A-M-A-Z-I-N-G. That is the only way that I know how to describe today. Debbie and I are in Cincinnati. That's in Ohio for you who are geography challenged. We are here to attend the National Youth Workers Convention. There are 4,000 youth workers who paid well over $300 for the privilege of coming. And that does not count the hotel, transportation, food and the obligatory t-shirt. I have come to this convention many times during my career as a youth pastor. But this year is different in one key way. I did not pay them to come. They paid me. Can you say, "Freebee's out the wazoo?" I mean they loaded me up with a backpack (complete with the "Youth Specialties" logo,) actual CASH to pay for meals while we are here, a check ... A CHECK ... that I can actually cash for m-o-n-e-y when I get home, a voucher to turn in for my other expenses like mileage and stuff and a free pen! Oh, and THEY pay for the hotel room!

WOO HOO!

And you know what I had to do in order to score these goodies? This so crackes me up. I cannot believe they paid me for this. (I feel like I robbed a bank or something.) I had to stand at the front of a room where a bunch of youth pastor's had freely and voluntarily come to hear what I had to say about (you will love this...) about having an ADD (attention deficit disorder) personality and still surviving in youth ministry. Anybody who knows me understands that I am the postor boy for ADD. I have not been doctor diagnosed. No, my credentials are better than that. I have been wife diagnosed. I have been children diagnosed. I have been close friend diagnosed. That carries more weight than anything Mayo Clinic could print out.

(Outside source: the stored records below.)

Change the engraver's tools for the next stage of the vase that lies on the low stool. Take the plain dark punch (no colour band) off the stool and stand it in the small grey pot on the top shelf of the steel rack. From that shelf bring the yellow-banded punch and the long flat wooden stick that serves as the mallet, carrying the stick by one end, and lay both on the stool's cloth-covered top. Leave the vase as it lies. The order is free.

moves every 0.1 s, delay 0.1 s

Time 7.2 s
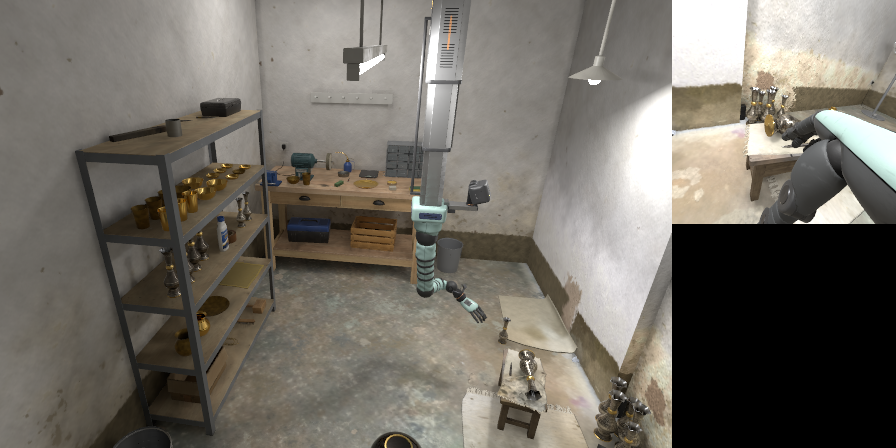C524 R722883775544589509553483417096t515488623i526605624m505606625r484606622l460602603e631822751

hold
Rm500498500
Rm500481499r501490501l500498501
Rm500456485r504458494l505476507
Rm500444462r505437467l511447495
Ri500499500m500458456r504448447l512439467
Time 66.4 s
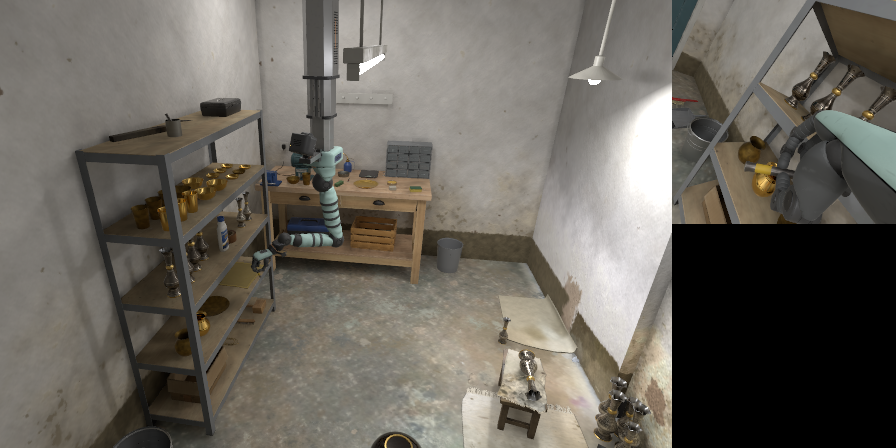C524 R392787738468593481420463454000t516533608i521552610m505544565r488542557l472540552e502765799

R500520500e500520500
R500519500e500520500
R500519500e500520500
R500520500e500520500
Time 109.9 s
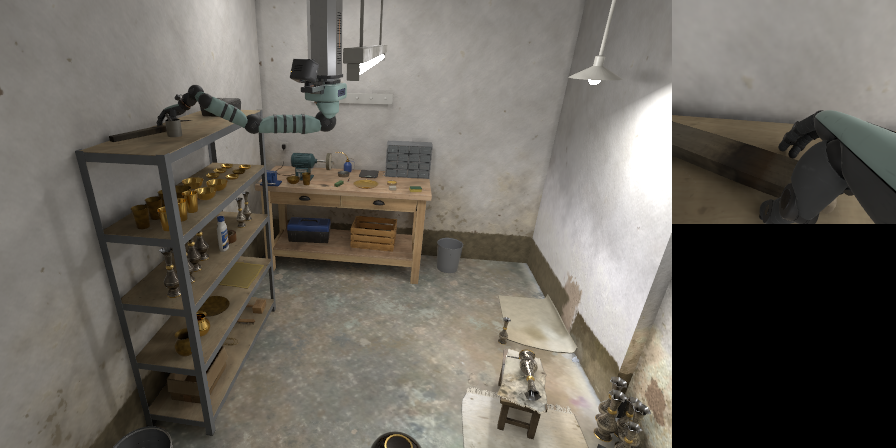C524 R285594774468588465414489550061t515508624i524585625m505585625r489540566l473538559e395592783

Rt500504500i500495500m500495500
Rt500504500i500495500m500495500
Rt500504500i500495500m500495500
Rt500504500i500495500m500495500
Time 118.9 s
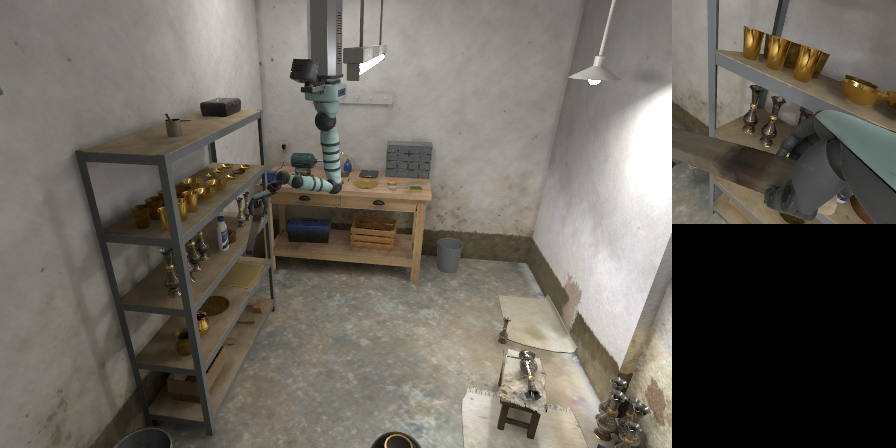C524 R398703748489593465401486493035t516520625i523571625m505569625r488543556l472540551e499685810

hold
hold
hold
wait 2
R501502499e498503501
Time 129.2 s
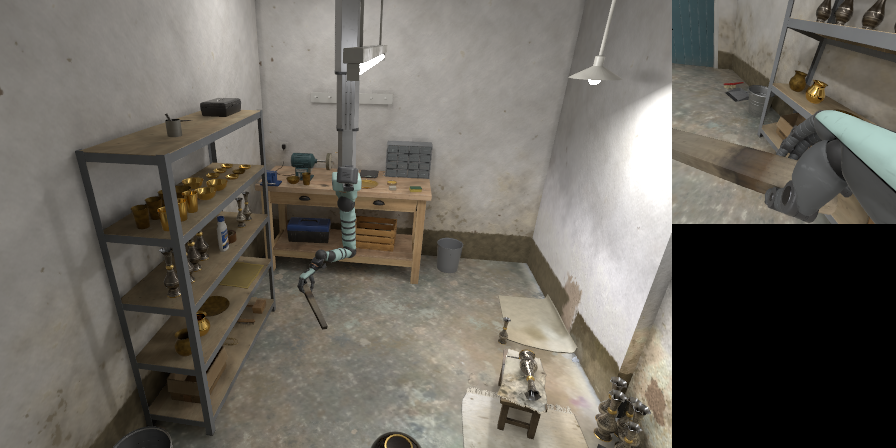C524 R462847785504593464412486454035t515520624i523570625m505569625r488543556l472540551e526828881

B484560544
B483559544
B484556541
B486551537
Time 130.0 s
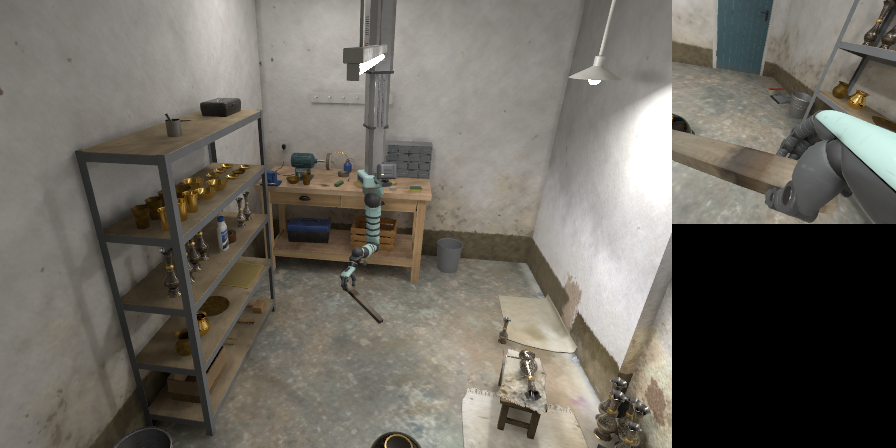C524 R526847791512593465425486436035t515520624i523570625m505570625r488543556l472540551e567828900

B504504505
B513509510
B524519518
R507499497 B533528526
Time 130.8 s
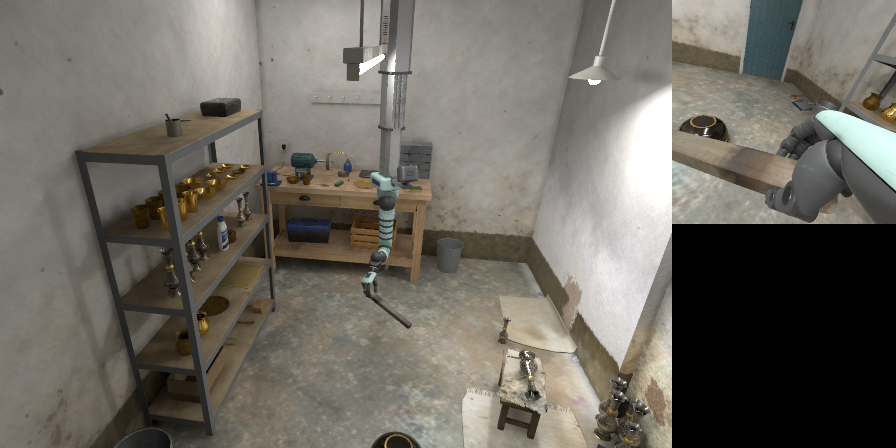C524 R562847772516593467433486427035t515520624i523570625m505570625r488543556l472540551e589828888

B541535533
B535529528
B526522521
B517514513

AND I HAD A BLAST! I do not know how many showed up for the seminar but the room was full. And as they came in I just decided to mess with their minds. Those who knew they were ADD in a complete and uncompromising way sat to my far left. And then they graded themselves down from there. Those on my far right were probably forced to come by their Sr. Pastor. For the first 20 minutes or so we traded our ADD youth ministry experiences. One guy said that sometimes he thinks of two things at once and tries to say them at the same time thus creating new words. I watched as nearly every head in the room bobbed in understanding and agreement. They've been there. I thought it was just me!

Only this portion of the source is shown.